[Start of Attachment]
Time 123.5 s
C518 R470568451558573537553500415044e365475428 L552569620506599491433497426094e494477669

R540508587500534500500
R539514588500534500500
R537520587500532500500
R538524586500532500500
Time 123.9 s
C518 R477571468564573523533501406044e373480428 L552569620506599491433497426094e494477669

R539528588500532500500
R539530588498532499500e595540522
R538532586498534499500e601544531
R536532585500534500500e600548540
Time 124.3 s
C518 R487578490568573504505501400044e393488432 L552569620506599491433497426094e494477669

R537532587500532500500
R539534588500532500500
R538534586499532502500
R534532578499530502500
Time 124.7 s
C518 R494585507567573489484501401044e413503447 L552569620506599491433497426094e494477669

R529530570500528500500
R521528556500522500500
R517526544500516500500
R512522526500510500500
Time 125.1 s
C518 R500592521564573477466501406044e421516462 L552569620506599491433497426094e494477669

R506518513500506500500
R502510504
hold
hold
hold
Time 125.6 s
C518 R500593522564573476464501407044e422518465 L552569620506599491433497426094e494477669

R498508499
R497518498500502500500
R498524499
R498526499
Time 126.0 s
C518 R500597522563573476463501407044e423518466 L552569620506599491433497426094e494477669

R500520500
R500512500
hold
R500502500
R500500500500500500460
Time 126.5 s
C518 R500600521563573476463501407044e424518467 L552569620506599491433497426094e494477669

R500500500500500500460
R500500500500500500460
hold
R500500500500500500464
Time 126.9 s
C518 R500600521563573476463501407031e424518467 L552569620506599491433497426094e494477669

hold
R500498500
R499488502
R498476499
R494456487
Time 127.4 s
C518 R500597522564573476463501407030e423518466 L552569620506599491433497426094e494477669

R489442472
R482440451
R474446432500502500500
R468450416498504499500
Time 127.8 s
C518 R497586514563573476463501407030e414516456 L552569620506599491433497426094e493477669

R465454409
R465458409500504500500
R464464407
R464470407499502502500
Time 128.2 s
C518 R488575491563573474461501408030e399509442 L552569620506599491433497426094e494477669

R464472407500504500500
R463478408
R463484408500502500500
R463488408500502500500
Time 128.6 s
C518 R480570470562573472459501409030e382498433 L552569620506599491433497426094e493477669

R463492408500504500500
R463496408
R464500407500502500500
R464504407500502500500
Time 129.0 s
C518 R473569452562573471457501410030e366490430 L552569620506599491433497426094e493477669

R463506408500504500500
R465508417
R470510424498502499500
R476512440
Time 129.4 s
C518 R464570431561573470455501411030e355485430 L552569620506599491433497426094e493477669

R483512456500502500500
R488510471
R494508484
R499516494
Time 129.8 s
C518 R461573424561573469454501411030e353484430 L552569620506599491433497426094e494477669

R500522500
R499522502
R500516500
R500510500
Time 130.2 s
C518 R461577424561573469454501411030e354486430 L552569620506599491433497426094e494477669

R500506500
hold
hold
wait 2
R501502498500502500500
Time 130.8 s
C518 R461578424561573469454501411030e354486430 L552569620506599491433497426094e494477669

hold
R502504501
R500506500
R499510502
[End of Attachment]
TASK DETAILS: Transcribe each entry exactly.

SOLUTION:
Time 123.5 s
C518 R470568451558573537553500415044e365475428 L552569620506599491433497426094e494477669

R540508587500534500500
R539514588500534500500
R537520587500532500500
R538524586500532500500
Time 123.9 s
C518 R477571468564573523533501406044e373480428 L552569620506599491433497426094e494477669

R539528588500532500500
R539530588498532499500e595540522
R538532586498534499500e601544531
R536532585500534500500e600548540
Time 124.3 s
C518 R487578490568573504505501400044e393488432 L552569620506599491433497426094e494477669

R537532587500532500500
R539534588500532500500
R538534586499532502500
R534532578499530502500
Time 124.7 s
C518 R494585507567573489484501401044e413503447 L552569620506599491433497426094e494477669

R529530570500528500500
R521528556500522500500
R517526544500516500500
R512522526500510500500
Time 125.1 s
C518 R500592521564573477466501406044e421516462 L552569620506599491433497426094e494477669

R506518513500506500500
R502510504
hold
hold
hold
Time 125.6 s
C518 R500593522564573476464501407044e422518465 L552569620506599491433497426094e494477669

R498508499
R497518498500502500500
R498524499
R498526499
Time 126.0 s
C518 R500597522563573476463501407044e423518466 L552569620506599491433497426094e494477669

R500520500
R500512500
hold
R500502500
R500500500500500500460
Time 126.5 s
C518 R500600521563573476463501407044e424518467 L552569620506599491433497426094e494477669

R500500500500500500460
R500500500500500500460
hold
R500500500500500500464
Time 126.9 s
C518 R500600521563573476463501407031e424518467 L552569620506599491433497426094e494477669

hold
R500498500
R499488502
R498476499
R494456487
Time 127.4 s
C518 R500597522564573476463501407030e423518466 L552569620506599491433497426094e494477669

R489442472
R482440451
R474446432500502500500
R468450416498504499500
Time 127.8 s
C518 R497586514563573476463501407030e414516456 L552569620506599491433497426094e493477669

R465454409
R465458409500504500500
R464464407
R464470407499502502500
Time 128.2 s
C518 R488575491563573474461501408030e399509442 L552569620506599491433497426094e494477669

R464472407500504500500
R463478408
R463484408500502500500
R463488408500502500500
Time 128.6 s
C518 R480570470562573472459501409030e382498433 L552569620506599491433497426094e493477669

R463492408500504500500
R463496408
R464500407500502500500
R464504407500502500500
Time 129.0 s
C518 R473569452562573471457501410030e366490430 L552569620506599491433497426094e493477669

R463506408500504500500
R465508417
R470510424498502499500
R476512440
Time 129.4 s
C518 R464570431561573470455501411030e355485430 L552569620506599491433497426094e493477669

R483512456500502500500
R488510471
R494508484
R499516494
Time 129.8 s
C518 R461573424561573469454501411030e353484430 L552569620506599491433497426094e494477669

R500522500
R499522502
R500516500
R500510500
Time 130.2 s
C518 R461577424561573469454501411030e354486430 L552569620506599491433497426094e494477669

R500506500
hold
hold
wait 2
R501502498500502500500
Time 130.8 s
C518 R461578424561573469454501411030e354486430 L552569620506599491433497426094e494477669

hold
R502504501
R500506500
R499510502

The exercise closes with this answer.